The Influence of Far-Ultraviolet Radiation on the Properties of Molecular Clouds in the 30 Dor Region of the Large Magellanic Cloud

Abstract

We present a complete ^(12)CO J = 1 → 0 map of the prominent molecular ridge in the Large Magellanic Cloud (LMC) obtained with the 22 m ATNF Mopra Telescope. The region stretches southward by ~2° (or 1.7 kpc) from 30 Doradus, the most vigorous star-forming region in the Local Group. The location of this molecular ridge is unique insofar as it allows us to study the properties of molecular gas as a function of the ambient radiation field in a low-metallicity environment. We find that the physical properties of CO-emitting clumps within the molecular ridge do not vary with the strength of the far-ultraviolet radiation field. Since the peak CO brightness of the clumps shows no correlation with the radiation field strength, the observed constant value for CO-to-H_2 conversion factor along the ridge seems to require an increase in the kinetic temperature of the molecular gas that is offset by a decrease in the angular filling factor of the CO emission. We find that the difference between the CO-to-H_2 conversion factor in the molecular ridge and the outer Milky Way is smaller than has been reported by previous studies of the CO emission: applying the same cloud identification and analysis methods to our CO observations of the LMC molecular ridge and CO data from the outer Galaxy survey by Dame et al., we find that the average CO-to-H_2 conversion factor in the molecular ridge is X_(CO) ≃ (3.9 ± 2.5) × 10^(20) cm^(–2) (K km s^(–1))^(–1), approximately twice the value that we determine for the outer Galaxy clouds.

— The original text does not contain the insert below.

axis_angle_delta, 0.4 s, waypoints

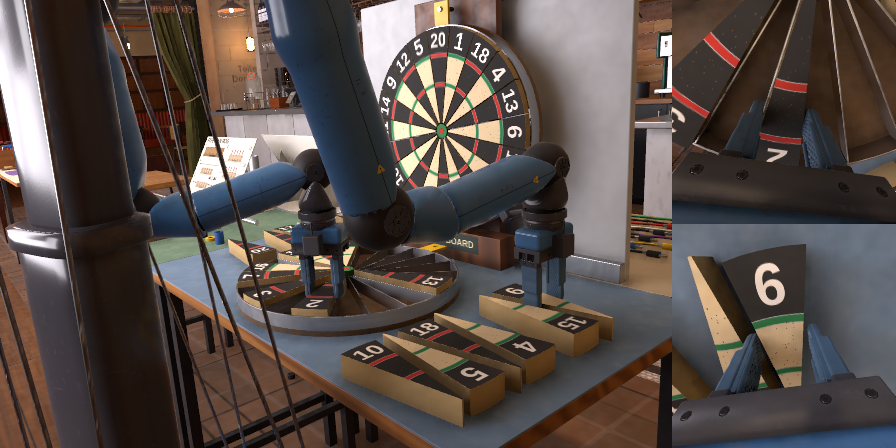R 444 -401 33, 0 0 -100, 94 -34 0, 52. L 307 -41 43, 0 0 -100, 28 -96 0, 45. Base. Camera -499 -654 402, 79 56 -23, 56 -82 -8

The mass spectrum and the scaling relations between the properties of the CO clumps in the molecular ridge are similar, but not identical, to those that have been established for Galactic molecular clouds.

Additional Information

© 2009 American Astronomical Society. Print publication: Issue 1 (2009 September 20); received 2008 December 19; accepted for publication 2009 July 27; published 2009 September 1. This work was supported by the Deutsche Forschungs Gemeinschaft (DFG) via Grant SFB 494. We thank Frank Israel for providing the SEST data set used to check the calibration of our data, Thomas Dame for providing the 2nd Quadrant data set, and Erik Rosolowsky for helping us with CLOUDPROPS, used to check our GAUSSCLUMPS decomposition, and with the error-invariables procedure. The National Radio Astronomy Observatory is a facility of the National Science Foundation operated under cooperative agreement by Associated Universities, Inc. We made use of the NASA/IPAC/IRAS/HiRES data reduction facilities. This research has made use of NASA's Astrophysics Data System Abstract Service.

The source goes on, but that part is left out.